Hay una cierta necesidad de registro de lo que vemos y de lo que hacemos, que se satisface haciendo miles y miles de fotos que ocupan muchas “gigas”, aunque nunca las vayamos a ver. Una foto es el mejor elemento para testimoniar nuestra presencia en un país lejano o simultánea a un acontecimiento relevante. Aquí estuve yo, podemos decir, con la imagen que lo demuestra. No basta con indicar que visitamos Pisa; es preciso que se nos vea “aguantar” la torre inclinada.

La foto, facilitada extraordinariamente con el móvil, el mismo instrumento que permite hacer de todo e incluso hablar por teléfono a nostálgicos de la voz, se ha hecho imprescindible en el narcisismo que hace frente patéticamente al desvalimiento del sujeto. No basta con decir “yo estuve ahí”; es necesario que ese “ahí” sea especial, original, inaudito, y que yo me muestre colgando de la torre Eiffel o que se me vea a riesgo de ser atropellado por un tren, cogido por un toro o a punto de despeñarme en el cañón del Colorado. Ya no se necesita un testigo. Uno mismo puede serlo de todas las estupideces imaginables y crece así el número de muertos víctimas de su pasión por los selfies que dan cuenta de esa originalidad letal. 

Podemos hacer una simplificación extrema y hablar de fotos de vida y de muerte.
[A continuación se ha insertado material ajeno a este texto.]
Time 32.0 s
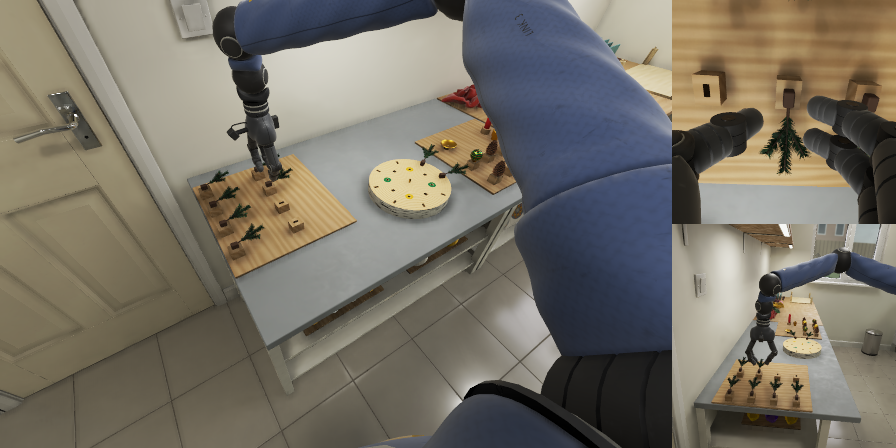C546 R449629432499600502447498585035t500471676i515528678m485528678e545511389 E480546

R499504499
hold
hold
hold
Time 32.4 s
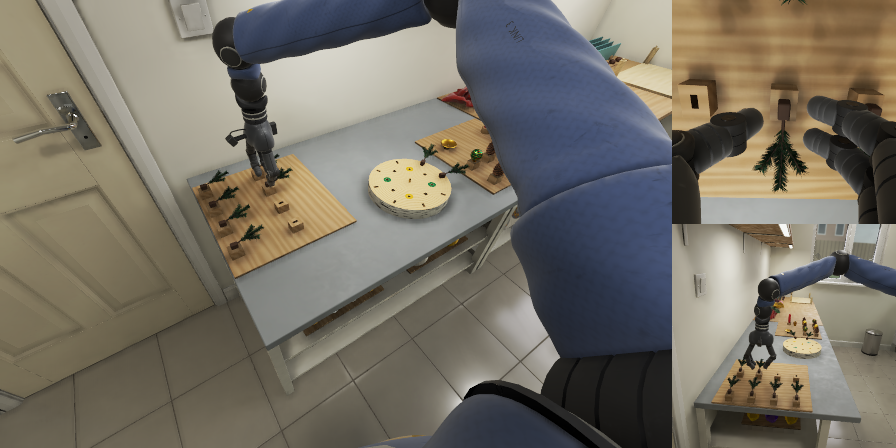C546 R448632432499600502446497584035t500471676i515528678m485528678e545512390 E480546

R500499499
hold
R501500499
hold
Y no sólo de los otros. Los selfies de quienes se retratan antes de morir sugieren que la pulsión de muerte freudiana se disfraza muchas veces de mera estupidez. Pero, al margen de tales extremos, la obsesión por registrarlo todo, por fotografiarlo todo, apunta a la necesidad de colmar un vacío. Hace pocos años, los videos caseros proscribían la mirada felicitaria a expensas del goce imaginado de flagelar a conocidos y amigos con el registro audiovisual de la boda de un familiar o de unas vacaciones tan soñadas que en el sueño mismo quedaban. Ahora, hasta hacer uno de esos videos cansa y ya no se ven turistas tomándolos desde autobuses o por la calle. Hoy tenemos Facebook y whatsapp y podemos demostrar en todo momento que estamos en una playa o comiendo una pizza mediante el oportuno selfie. Y, ya que podemos, ¿por qué no hacerlo? ¿Por qué no alimentar el narcisismo? Si no podemos ser populares por participar en un reality o haber nacido en casa rica, podemos al menos serlo un día o dos por registrar cómo nos matamos corriendo delante de un toro o a punto de caer al vacío. 


Y es que los selfies registran algo que va más allá de una imagen. Si una foto tradicional nos permite evocar recuerdos, acercarnos a un pasado, encontrarnos con algo que determina en mayor o menor grado el ser, un selfie apunta al gran vacío existencial que ha de ser conjurado afirmando el estar frente al ser, con independencia de que la lengua, como el inglés, no haga distingos entre esos dos verbos. Lo importante en una vida vacía acaba siendo demostrar que se está en ella, aunque no se sea en ella, aunque no se sea nada propiamente, aunque uno se muera en el intento por tratar de ser a través del estar.